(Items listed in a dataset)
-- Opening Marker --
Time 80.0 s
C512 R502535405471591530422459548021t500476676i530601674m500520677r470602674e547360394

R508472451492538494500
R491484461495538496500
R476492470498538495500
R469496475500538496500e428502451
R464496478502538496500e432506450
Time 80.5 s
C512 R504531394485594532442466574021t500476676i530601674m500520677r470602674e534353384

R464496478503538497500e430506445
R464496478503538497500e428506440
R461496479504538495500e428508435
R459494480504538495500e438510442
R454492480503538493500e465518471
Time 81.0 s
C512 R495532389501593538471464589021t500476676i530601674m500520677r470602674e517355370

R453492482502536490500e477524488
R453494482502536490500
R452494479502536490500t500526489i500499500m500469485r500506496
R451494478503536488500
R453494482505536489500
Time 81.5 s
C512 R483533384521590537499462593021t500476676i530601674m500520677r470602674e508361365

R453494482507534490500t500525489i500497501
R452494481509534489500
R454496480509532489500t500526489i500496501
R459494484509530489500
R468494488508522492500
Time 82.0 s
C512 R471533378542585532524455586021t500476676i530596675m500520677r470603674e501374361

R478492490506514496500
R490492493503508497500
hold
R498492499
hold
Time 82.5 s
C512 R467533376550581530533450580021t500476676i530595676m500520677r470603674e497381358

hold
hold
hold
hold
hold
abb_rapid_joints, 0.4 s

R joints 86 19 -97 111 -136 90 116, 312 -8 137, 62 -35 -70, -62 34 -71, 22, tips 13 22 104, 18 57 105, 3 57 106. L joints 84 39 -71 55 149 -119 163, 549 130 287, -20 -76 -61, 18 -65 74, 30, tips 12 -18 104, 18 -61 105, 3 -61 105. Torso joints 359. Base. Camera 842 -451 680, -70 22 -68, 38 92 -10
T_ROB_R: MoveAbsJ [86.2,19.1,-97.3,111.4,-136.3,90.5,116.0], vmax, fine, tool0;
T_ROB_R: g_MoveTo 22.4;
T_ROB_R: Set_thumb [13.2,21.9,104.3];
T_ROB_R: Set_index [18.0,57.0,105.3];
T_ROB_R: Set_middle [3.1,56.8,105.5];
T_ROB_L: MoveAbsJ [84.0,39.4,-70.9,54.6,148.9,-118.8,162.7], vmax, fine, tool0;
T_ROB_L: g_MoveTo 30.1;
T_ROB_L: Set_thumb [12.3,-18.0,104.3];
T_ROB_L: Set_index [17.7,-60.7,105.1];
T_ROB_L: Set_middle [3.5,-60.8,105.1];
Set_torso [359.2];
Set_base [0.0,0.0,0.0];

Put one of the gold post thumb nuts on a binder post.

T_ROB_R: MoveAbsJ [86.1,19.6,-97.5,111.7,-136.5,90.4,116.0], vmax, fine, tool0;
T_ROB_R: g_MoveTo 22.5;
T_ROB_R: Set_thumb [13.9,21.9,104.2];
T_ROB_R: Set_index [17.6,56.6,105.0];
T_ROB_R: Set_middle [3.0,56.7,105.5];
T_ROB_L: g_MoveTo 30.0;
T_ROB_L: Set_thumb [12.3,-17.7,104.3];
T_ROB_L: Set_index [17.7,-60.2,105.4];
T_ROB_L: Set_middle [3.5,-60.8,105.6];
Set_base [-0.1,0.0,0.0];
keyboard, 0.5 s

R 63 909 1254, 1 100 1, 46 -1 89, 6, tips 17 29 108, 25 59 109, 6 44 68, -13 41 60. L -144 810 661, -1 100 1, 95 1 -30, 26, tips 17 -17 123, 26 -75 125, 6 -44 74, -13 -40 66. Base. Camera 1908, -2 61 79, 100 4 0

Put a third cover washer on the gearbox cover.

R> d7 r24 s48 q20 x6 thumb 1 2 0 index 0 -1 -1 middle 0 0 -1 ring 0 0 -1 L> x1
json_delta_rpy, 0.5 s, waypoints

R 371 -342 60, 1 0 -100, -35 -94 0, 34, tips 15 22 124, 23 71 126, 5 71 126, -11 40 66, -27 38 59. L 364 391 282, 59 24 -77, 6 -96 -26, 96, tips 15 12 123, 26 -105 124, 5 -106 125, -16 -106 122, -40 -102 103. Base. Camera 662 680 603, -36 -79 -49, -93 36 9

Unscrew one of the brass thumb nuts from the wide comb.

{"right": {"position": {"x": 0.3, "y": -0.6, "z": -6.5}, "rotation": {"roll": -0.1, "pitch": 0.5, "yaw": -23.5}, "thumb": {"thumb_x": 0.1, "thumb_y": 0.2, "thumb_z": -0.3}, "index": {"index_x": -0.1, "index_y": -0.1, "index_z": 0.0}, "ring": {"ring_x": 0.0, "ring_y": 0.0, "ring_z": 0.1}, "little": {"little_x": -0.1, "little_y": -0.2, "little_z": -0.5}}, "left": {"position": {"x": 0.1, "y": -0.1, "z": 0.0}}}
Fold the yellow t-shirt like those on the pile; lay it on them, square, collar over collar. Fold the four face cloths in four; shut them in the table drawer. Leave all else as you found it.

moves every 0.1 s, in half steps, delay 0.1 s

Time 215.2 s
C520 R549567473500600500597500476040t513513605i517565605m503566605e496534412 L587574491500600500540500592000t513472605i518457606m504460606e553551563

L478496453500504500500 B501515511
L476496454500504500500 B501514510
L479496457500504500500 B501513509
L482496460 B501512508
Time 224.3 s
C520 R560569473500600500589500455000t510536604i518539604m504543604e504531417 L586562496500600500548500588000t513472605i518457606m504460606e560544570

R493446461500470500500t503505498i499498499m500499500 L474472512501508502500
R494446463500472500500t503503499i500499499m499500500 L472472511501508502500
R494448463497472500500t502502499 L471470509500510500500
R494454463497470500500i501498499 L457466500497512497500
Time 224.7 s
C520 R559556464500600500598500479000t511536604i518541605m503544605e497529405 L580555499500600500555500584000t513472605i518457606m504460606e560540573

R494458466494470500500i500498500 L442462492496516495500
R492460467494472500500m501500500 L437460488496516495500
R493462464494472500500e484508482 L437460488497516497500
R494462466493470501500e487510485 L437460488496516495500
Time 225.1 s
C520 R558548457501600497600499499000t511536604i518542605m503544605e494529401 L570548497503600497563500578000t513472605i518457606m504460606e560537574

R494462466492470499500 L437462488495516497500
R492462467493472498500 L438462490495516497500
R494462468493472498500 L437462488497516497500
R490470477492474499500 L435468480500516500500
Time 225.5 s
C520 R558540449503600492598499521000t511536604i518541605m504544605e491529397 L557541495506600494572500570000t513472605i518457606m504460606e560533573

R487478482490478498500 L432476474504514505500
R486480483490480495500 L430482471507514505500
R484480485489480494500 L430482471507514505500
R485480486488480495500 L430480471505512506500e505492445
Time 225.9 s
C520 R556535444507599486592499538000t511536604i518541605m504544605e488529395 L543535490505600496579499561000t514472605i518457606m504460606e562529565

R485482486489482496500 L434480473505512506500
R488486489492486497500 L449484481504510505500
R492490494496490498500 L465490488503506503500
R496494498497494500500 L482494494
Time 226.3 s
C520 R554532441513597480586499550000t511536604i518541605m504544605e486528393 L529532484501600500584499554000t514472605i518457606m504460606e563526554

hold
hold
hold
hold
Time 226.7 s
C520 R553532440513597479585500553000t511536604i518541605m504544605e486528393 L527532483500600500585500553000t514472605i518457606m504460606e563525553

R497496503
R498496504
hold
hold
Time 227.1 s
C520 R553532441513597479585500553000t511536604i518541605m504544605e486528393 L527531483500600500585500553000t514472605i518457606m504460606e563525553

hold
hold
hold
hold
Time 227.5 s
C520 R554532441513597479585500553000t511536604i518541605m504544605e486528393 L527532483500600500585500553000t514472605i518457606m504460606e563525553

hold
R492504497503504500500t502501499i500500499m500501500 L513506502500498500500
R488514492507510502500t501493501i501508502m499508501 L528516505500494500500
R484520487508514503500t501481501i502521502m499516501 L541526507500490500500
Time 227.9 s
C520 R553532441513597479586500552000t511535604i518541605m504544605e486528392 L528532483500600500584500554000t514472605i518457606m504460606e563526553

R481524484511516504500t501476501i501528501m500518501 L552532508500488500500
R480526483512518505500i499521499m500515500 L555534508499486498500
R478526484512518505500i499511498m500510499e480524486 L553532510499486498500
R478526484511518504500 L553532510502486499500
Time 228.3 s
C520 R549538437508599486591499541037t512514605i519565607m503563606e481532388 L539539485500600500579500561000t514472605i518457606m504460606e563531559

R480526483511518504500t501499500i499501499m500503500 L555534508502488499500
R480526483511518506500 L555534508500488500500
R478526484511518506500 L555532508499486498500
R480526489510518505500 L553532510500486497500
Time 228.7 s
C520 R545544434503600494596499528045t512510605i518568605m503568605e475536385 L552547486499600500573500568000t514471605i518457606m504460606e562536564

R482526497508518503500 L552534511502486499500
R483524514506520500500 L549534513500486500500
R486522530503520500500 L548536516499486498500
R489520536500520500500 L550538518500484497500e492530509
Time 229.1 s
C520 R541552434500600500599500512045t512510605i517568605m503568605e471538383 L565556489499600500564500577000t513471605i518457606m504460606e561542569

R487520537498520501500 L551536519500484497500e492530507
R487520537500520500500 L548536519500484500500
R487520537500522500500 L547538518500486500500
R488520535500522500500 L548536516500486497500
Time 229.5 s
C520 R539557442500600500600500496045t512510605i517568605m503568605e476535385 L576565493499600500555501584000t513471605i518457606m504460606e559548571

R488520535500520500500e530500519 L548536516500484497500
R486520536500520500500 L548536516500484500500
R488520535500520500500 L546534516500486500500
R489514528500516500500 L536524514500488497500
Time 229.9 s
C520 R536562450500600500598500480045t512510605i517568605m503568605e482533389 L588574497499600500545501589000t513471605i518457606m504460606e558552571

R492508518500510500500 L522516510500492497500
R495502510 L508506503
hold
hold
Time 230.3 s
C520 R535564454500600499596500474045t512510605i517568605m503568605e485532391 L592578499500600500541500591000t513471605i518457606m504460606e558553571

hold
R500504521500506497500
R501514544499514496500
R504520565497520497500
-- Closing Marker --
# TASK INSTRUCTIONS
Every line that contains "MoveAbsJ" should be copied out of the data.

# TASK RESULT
T_ROB_R: MoveAbsJ [86.2,19.1,-97.3,111.4,-136.3,90.5,116.0], vmax, fine, tool0;
T_ROB_L: MoveAbsJ [84.0,39.4,-70.9,54.6,148.9,-118.8,162.7], vmax, fine, tool0;
T_ROB_R: MoveAbsJ [86.1,19.6,-97.5,111.7,-136.5,90.4,116.0], vmax, fine, tool0;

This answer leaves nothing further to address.